Not an hour later CW comes in, stops at my desk and I ask how he's doing. Not well, he just found out his dad is dying and he's postponed his thesis because he has to fly home.

All I could think was NLLL, NLLL, NLLL could I have picked a worse day to have that book in his mailbox? No, not really. So the question was do I try and sneak it back out of his mailbox or do I just leave it and explain my actions, if I need to explain my actions?
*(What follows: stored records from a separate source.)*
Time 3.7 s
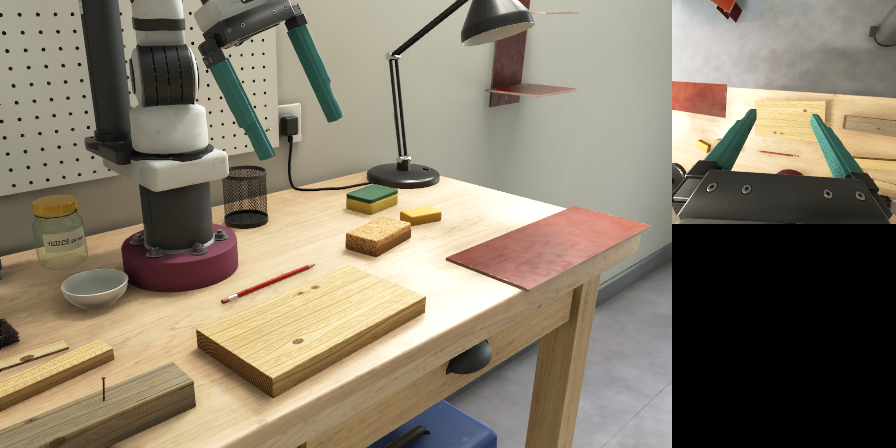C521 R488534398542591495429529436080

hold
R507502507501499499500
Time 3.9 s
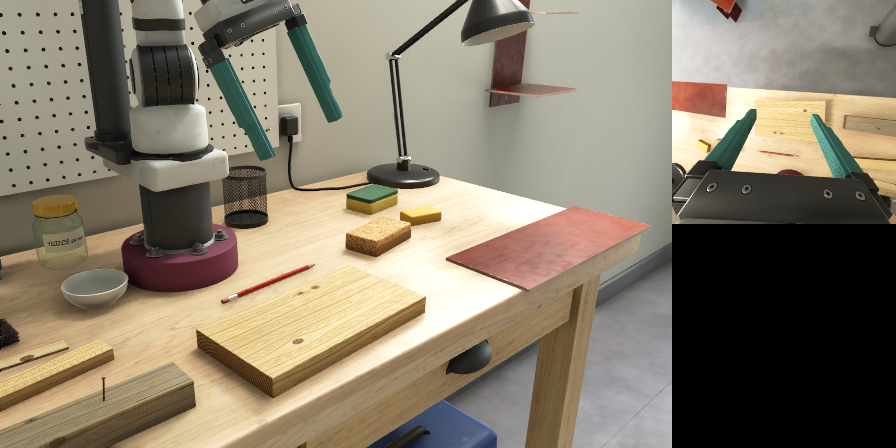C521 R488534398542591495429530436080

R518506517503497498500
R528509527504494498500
Since I didn't think I could do it right away covertly and after he checked his mailbox and left it there I knew I couldn't take it out.

Because I am all about making the awkward more awkward I emailed him to apologize.
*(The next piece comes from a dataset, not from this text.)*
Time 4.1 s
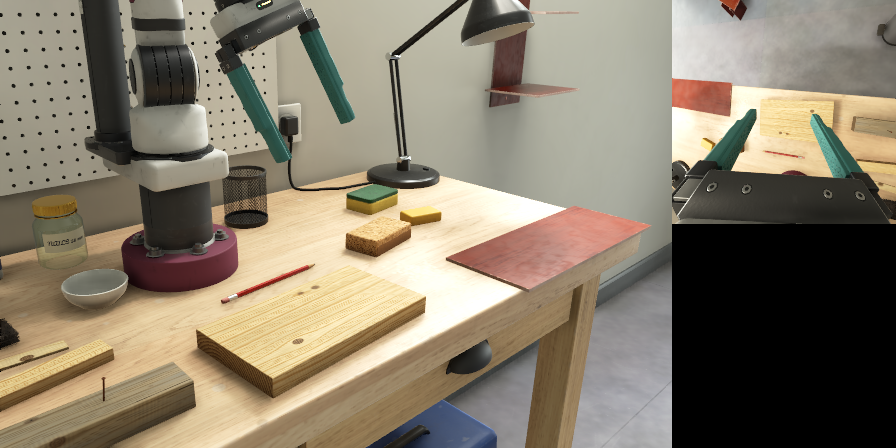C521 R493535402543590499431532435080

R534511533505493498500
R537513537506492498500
So right now I'm drinking wine, because, well because.

Oh NLLL.


Sunday, June 29, 2014

I Need a Time Out or Something

I've been having a bit of an emotional meltdown these days and I know it will pass, it always does... I must confess I've been having the why am I single feelings...

They seem more complicated this time around - I've been trying to block out the irrational nature of LG's break up with me - the words that my life is too much for him to handle - I know it doesn't but it feels like it right now, that I'm just too broken/messy/too too much for anyone... I able to acknowledge that this feeling is being fuelled by CG and more so the article/mini-film I am going to be apart of for a local major newspaper about my PTSD.

Granted he may never read it (though our office does get that newspaper), but there is a very likely possibility that he's not interested in me or we are compatible... so what right?

And of course it seems like the annual wedding-a-thon has descended on Twitter and FB and I want to be happy for everyone, I am, but you know, and at the same time I'm so thankful for where I am.

Conflicted much?

I am kind of relishing all the things that I'm learning and witnessing in my life but even more so in my friends. I have so much to be thankful for - so on that note can someone I love get engaged, that would be great, I can just live vicariously through you.